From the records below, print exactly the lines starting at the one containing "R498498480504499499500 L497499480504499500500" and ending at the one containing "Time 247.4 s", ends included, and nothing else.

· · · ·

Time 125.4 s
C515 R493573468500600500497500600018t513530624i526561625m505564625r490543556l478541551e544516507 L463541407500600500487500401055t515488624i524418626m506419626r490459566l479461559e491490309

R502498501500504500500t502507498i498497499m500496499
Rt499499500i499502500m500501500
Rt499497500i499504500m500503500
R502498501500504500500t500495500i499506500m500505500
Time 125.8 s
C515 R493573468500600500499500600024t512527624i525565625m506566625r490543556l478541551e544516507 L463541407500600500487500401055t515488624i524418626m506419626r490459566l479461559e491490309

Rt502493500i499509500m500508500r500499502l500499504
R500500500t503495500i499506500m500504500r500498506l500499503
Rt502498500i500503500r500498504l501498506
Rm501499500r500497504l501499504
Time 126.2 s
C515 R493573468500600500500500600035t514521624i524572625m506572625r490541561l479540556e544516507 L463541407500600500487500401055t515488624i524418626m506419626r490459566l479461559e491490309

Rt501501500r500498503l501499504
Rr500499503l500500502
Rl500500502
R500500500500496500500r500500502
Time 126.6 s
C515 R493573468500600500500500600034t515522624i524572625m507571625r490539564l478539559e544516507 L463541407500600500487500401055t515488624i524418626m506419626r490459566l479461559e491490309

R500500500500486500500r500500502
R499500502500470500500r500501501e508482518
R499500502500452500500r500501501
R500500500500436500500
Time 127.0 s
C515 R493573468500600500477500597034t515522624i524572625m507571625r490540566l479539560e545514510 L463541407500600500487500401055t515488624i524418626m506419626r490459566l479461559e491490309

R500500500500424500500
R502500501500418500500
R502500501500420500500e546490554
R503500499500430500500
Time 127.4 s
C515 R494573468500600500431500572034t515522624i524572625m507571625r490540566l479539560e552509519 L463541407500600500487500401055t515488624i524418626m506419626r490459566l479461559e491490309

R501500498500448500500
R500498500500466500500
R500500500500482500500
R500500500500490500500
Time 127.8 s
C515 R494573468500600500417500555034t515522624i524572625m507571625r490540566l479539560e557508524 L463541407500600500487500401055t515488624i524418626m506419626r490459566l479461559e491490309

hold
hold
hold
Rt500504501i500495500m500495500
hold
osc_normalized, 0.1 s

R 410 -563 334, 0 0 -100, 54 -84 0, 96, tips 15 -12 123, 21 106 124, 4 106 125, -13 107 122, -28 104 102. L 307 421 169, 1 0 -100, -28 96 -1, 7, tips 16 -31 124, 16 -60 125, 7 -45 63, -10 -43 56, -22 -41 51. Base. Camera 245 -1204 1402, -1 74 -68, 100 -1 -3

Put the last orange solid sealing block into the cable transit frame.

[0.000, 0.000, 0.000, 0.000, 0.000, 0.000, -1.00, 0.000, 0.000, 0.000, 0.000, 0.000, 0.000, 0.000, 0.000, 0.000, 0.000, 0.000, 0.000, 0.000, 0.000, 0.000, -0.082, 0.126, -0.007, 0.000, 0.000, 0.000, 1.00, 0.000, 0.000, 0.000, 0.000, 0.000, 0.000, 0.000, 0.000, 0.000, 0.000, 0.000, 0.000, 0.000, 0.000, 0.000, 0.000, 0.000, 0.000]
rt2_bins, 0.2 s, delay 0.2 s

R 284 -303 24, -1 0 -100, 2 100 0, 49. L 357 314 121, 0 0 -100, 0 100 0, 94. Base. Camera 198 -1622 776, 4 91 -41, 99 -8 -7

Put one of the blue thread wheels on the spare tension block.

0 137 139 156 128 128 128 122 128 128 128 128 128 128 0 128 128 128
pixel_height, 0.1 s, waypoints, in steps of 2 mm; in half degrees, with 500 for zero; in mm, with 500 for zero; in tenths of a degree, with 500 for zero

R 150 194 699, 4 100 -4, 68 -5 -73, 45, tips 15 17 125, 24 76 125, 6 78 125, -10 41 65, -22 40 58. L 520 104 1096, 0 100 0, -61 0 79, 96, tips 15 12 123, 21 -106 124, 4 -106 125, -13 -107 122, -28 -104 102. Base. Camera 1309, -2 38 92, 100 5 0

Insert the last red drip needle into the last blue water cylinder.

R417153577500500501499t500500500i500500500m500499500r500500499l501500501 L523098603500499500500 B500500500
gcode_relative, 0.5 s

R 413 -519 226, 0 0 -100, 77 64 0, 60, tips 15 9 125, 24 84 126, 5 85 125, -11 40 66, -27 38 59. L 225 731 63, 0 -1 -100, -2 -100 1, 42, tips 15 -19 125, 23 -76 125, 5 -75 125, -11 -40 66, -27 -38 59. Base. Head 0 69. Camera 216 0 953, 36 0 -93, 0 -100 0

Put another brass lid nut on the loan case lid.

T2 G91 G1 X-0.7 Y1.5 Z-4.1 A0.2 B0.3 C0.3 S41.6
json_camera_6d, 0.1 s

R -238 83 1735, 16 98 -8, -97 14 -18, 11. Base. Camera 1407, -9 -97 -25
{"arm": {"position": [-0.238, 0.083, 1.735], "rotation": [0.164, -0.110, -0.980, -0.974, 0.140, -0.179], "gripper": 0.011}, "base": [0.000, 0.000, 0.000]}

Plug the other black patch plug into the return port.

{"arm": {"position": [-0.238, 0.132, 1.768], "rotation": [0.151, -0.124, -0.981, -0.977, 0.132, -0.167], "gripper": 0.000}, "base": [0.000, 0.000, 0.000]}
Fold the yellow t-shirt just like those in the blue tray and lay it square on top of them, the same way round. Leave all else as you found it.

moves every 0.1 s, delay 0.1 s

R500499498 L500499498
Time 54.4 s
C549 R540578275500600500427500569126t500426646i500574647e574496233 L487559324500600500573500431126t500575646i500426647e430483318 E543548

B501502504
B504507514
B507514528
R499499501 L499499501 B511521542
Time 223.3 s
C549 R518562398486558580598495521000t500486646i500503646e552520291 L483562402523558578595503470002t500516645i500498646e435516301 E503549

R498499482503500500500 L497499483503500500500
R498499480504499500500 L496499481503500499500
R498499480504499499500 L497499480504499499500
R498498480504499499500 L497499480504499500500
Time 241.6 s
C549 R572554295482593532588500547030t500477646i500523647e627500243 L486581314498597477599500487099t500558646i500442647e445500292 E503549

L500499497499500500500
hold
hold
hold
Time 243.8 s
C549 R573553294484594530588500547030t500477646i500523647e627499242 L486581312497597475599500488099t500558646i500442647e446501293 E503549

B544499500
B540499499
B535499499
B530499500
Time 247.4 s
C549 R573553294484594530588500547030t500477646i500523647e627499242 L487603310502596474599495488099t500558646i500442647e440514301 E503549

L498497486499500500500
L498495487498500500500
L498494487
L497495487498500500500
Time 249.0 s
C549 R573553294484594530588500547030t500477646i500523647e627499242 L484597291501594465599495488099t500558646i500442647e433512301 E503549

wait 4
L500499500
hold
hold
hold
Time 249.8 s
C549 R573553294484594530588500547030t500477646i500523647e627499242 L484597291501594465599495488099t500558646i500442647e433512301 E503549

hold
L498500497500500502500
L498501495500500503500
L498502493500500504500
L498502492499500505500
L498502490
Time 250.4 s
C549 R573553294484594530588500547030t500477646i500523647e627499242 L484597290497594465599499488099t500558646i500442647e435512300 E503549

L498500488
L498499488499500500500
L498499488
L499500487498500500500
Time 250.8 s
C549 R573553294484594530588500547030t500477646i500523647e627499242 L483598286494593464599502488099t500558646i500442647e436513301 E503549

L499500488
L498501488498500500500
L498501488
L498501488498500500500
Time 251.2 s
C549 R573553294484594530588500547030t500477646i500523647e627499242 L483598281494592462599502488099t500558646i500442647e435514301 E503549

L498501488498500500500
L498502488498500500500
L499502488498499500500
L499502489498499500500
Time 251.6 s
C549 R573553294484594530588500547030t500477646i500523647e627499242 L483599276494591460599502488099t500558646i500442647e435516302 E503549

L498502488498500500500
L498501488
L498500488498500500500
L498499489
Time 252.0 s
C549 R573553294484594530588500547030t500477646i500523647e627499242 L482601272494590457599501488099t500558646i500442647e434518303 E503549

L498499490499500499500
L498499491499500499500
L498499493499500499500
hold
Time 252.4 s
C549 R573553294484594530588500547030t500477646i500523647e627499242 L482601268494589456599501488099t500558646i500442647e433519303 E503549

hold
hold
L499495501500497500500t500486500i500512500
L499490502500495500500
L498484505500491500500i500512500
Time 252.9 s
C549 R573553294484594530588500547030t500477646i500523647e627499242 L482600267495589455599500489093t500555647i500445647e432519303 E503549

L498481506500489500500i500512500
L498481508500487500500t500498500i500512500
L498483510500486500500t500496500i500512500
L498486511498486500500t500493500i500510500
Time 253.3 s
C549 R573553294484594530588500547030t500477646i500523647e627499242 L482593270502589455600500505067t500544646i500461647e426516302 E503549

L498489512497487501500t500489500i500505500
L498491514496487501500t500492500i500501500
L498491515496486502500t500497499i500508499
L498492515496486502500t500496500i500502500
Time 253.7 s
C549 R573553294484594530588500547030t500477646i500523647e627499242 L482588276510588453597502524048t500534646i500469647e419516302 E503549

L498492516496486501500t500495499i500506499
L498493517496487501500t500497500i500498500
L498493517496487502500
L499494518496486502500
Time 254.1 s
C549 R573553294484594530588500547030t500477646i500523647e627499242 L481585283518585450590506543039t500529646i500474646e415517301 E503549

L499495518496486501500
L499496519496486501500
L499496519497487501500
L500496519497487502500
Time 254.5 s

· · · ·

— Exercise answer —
R498498480504499499500 L497499480504499500500
Time 241.6 s
C549 R572554295482593532588500547030t500477646i500523647e627500243 L486581314498597477599500487099t500558646i500442647e445500292 E503549

L500499497499500500500
hold
hold
hold
Time 243.8 s
C549 R573553294484594530588500547030t500477646i500523647e627499242 L486581312497597475599500488099t500558646i500442647e446501293 E503549

B544499500
B540499499
B535499499
B530499500
Time 247.4 s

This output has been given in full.